Community
In AML and fraud monitoring, expected behavior refers to the normal patterns of transactions for a given customer, their typical transfer amounts, frequency of transactions, usual beneficiaries or destinations, etc. Defining this baseline is critical because it enables compliance teams to distinguish routine activity from anomalies. Unusual transactions that deviate significantly from a customer’s expected behavior can be red flags for money laundering or fraud. Conversely, what’s “unusual” for one customer might be completely ordinary for another, so a one-size-fits-all threshold will either miss risks or generate false alarms.
Regulators and industry standards increasingly demand a risk-based approach that incorporates customer-specific behavior norms. Global authorities like FATF and the EBA emphasize continuous monitoring of customer activity against an individualized risk baseline. The importance of tracking expected vs. actual behavior isn’t just theoretical, there have been real enforcement cases underscoring this need. For example, an FCA action against Santander UK revealed that a small business customer, who said to expect around £5,000 in monthly deposits, was in fact receiving millions per month – far beyond its stated profile. The bank’s systems generated some alerts, but poor tuning and follow-up allowed ~£298 million to flow through the account unchecked. In another case, NatWest was fined after a client’s deposits (totaling £265 million) wildly exceeded expected volumes without timely intervention. These incidents show that failing to compare current behavior against a proper baseline can let obvious anomalies slip through, or conversely, flag too many “noise” alerts if expectations aren’t factored in. In short, knowing a customer’s normal habits is key to catching the abnormal.
To define what’s “normal” for a customer, analysts use a few fundamental statistical measures. Each has its strengths and weaknesses in capturing typical behavior:
The average (mean) is the sum of all observed values divided by the count of values. It’s straightforward and often used as a quick baseline for transaction amounts or counts. For example, if a customer made 10 transfers totaling $5,000 last month, their average transfer amount is $500. A simple average is easy to compute and understand, which makes it a common reference point.

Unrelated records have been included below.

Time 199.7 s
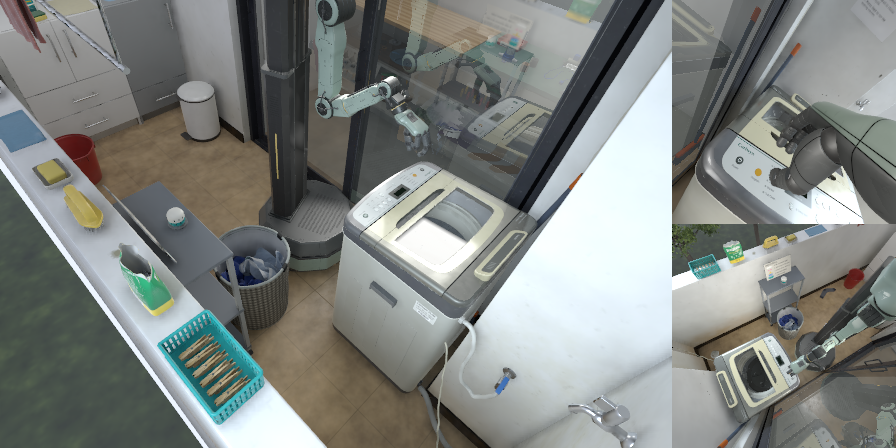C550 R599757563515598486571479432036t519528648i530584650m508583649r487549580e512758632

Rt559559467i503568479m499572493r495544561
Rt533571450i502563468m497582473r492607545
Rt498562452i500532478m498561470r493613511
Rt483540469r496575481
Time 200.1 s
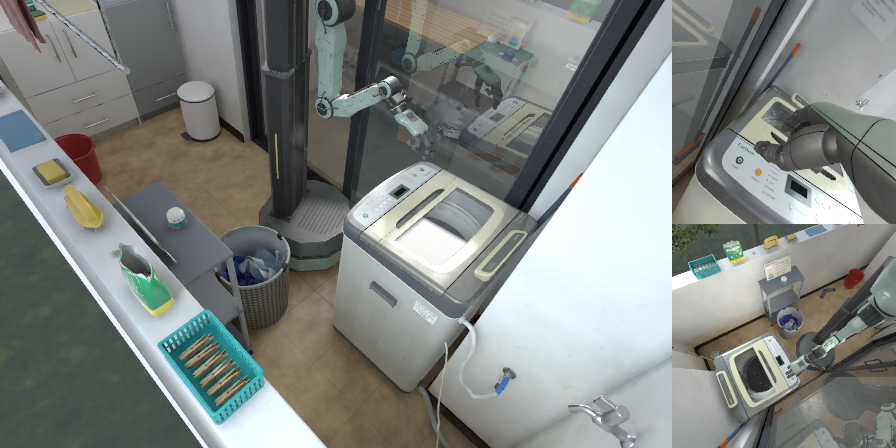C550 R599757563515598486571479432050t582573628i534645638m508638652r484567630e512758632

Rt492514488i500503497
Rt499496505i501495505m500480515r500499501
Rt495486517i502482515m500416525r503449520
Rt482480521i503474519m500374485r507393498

However, the mean can be misleading when there are outliers. One or two unusually large transactions will skew the average upward (or downward, if the outliers are very small). In other words, the mean is not a robust measure of central tendency, it’s sensitive to extreme values. If a user usually sends $200 - $500 per transfer but made one $10,000 transfer, the average might shoot up into the thousands, no longer reflecting the typical range. This is a major con of relying solely on the mean: it may not represent the true normal when the data distribution is skewed or contains anomalies.
On the pro side, the average does capture overall trends and is useful if the data doesn’t contain extreme outliers. In many cases, compliance teams might start with an average transaction size or average count per period as a baseline, then adjust for its weaknesses using the measures below.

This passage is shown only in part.